Отец превратился в развалину; но он продолжал, подволакивая ногу, передвигать слабое тело к столу, садился на край жесткого стула, писал каракули, которые трудно разобрать даже благожелательному читателю.
– Откуда ты знаешь, что это нужно?
– Труд всегда пробивает дорогу.
И я верил.
Теперь-то я насмотрелся всякого. Терпение спасает ненадолго; те, кто ждет удара, живут немного дольше наивных, вот и все. Их рано или поздно тоже достанут. В те годы я считал, что сопротивление судьбе побеждает судьбу.
Вдруг поверил, что корабль легко построить. А что тут невозможного? Можно построить! И корабль поплывет. Ведь основа – есть! Вот, стоит на воде огромный железный остов, покачивается на волнах, не тонет – что еще нужно, чтобы поплыть? Мачты поставить, палубу постелить. Машину отремонтировать. Паруса еще нужны. Это что, большая проблема? Это даже проще, чем написать философию истории. Были бы руки, были бы мозги.
План нужен, надо сесть за стол, договориться.
– Пошли в кают-компанию, – сказал Август. – План работ составим.

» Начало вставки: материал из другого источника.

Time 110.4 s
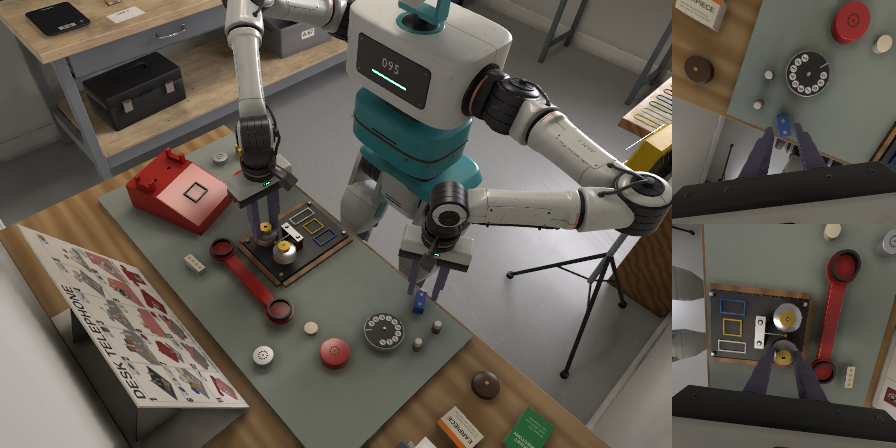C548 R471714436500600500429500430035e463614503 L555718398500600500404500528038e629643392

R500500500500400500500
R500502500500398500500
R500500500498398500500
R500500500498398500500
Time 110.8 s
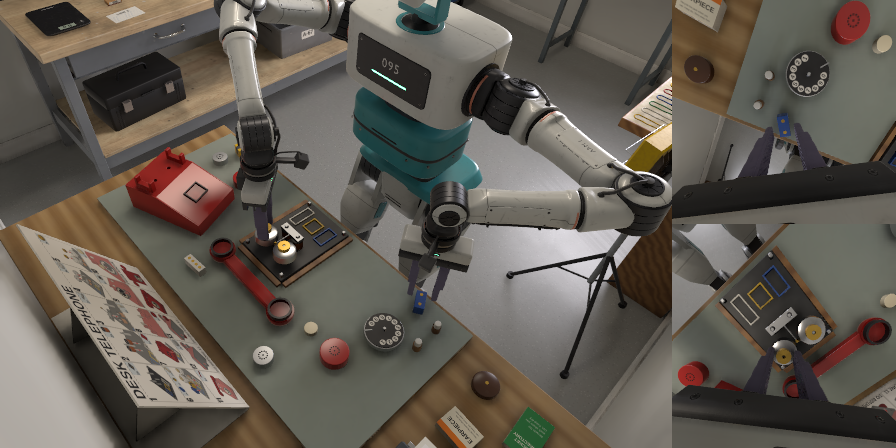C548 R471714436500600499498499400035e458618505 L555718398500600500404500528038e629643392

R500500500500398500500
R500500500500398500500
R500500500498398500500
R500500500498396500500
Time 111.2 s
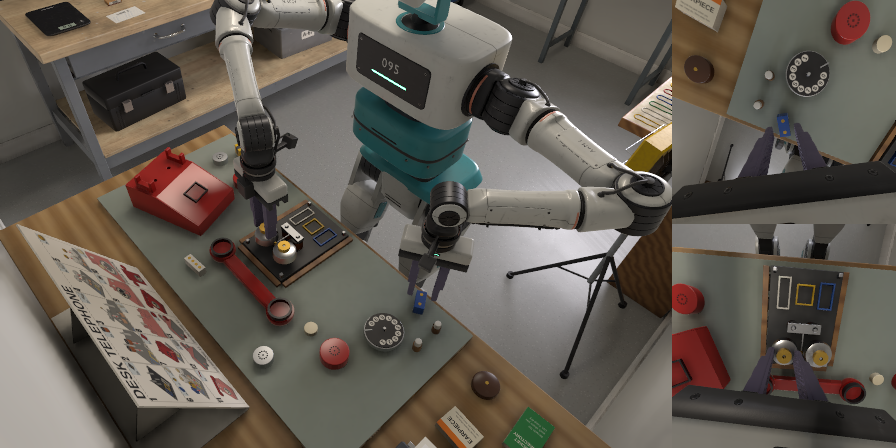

Мы переместились из матросского кубрика в машинное отделение – шли гуськом, в корабельных коридорах надо ходить осторожно, пристроившись в затылок друг другу; там проходы узкие и железные полы скользкие. Дети держались за руки, их матери (Августовская жена Саша и моя жена) страховали детей, чтобы те не свалились в люки и не провалились в многочисленные дыры. Не знаю еще, как назвать эти прорехи и отверстия в палубах – что в нижней, что верхней – и щели в коридорных полах. Доски палуб были трухлявыми, а железные полы коридоров съедены ржавчиной и разрушены внешними силами; повсюду зияли какие-то непонятные отверстия, словно по корабельному телу прошлась пулеметная очередь, только пули были изрядного размера.
– Все это мы залатаем, – легкомысленно сказал Август и махнул рукой, отметая сомнения. – Завтра и начнем.
– С какого места начнем? – равнодушно спросил англичанин Адриан. Он уж точно работать не собирался.
Оксфордский историк Адриан, левая активистка Присцилла и лысый актер с Таганки потянулись за нами. Англичанин ступал по гнилым настилам корабля осмотрительно, выставлял чищеный штиблет бережно, а свободная дочь Франции топала так, что корабль дрожал. Актер же по пути заглядывал в каждую щель – искал припрятанные музыкантом Йоханом консервы.
– Он же банки тут где-то прикапывает… Запасливый, гад… Жрать очень хочется… – Пытливый взгляд служителя Мельпомены шарил по железным лестницам и переборкам морской посудины. – Сам-то небось питается хорошо…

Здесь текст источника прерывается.